Laura Lang is the former CEO of Time Inc. She was the CEO of Digitas, a global integrated brand agency from 2008 to 2012.

==Career==
Lang was raised in Warwick, Rhode Island. She graduated from Tufts University and received an MBA in finance from the Wharton School of the University of Pennsylvania. She began her career on the client side, in product and brand management at the Quaker Oats Co., Bristol-Myers and Pfizer Pharmaceutical Co. She then spent time as senior vice president/group manager at Yankelovich Clancy Shulman. After that, she served as president at Marketing Corp. of America, where she did strategic consulting for clients in the retail, electronics and information, entertainment, travel, and gaming industries.

In 1999, she joined Digitas and ran the company's New York office for several years. She became CEO of Digitas North America in 2004 and then global CEO in 2008. Under Lang's leadership, Digitas doubled its new-business revenue in 2008 and expanded relationships with some of its key clients.
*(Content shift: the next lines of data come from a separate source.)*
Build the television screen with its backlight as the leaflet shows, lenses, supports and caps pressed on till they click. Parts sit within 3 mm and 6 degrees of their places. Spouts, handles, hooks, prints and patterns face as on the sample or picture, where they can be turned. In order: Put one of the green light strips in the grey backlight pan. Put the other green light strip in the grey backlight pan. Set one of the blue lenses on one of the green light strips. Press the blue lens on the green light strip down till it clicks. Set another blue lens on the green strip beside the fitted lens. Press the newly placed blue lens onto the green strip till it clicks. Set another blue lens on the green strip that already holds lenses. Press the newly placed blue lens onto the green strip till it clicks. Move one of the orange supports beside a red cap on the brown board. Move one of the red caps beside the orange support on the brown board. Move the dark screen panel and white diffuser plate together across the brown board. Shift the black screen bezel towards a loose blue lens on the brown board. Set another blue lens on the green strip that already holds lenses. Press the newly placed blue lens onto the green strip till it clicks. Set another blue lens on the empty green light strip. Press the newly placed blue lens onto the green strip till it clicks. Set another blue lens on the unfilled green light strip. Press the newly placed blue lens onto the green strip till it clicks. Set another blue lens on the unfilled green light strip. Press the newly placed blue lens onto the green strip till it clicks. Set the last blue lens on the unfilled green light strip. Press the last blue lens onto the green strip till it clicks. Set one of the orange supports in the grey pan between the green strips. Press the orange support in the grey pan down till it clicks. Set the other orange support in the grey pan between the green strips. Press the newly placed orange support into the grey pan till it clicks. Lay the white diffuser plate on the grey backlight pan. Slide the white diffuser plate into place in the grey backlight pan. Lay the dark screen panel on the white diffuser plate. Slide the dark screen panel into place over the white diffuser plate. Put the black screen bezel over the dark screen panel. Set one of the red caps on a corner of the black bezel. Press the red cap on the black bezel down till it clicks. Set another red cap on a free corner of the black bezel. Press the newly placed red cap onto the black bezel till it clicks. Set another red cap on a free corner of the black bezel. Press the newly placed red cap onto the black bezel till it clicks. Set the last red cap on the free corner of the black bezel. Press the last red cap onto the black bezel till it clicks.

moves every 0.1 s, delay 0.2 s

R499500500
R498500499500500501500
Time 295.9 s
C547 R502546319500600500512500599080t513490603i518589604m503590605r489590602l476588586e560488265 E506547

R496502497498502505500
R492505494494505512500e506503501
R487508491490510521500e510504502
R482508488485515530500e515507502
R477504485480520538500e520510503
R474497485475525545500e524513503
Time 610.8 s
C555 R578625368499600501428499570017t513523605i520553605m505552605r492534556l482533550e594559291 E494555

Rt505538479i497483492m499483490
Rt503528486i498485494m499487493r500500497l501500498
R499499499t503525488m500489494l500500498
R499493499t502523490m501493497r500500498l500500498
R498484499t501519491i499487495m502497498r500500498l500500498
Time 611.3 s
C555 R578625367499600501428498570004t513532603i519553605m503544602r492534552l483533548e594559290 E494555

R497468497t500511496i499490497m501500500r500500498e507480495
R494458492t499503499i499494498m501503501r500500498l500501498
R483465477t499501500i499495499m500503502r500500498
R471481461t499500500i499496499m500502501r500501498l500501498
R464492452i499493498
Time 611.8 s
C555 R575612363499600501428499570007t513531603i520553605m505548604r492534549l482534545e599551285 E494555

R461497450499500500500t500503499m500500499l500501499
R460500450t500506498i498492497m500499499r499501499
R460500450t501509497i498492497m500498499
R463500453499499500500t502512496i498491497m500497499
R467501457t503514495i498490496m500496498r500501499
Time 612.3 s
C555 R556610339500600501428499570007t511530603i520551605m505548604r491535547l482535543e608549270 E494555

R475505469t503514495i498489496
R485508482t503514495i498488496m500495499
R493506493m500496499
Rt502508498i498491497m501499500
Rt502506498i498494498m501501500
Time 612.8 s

In 2007, Advertising Age named Lang one of its "Women to Watch". Lang also made BtoB Magazine's "Who's Who" list in 2006, 2007, and 2009. She currently sits on the advisory board of the Tufts University Entrepreneurial Leadership Program, the Board of Directors for Benchmark Electronics, and the Board of Directors for Nutrisystem. She also co-chairs “The One Hundred,” a committee dedicated to raising awareness and funds for the Massachusetts General Hospital Cancer Center.

== Recognition ==
In 2012, Forbes named Lang one of the top 20 most influential businesswomen in the world.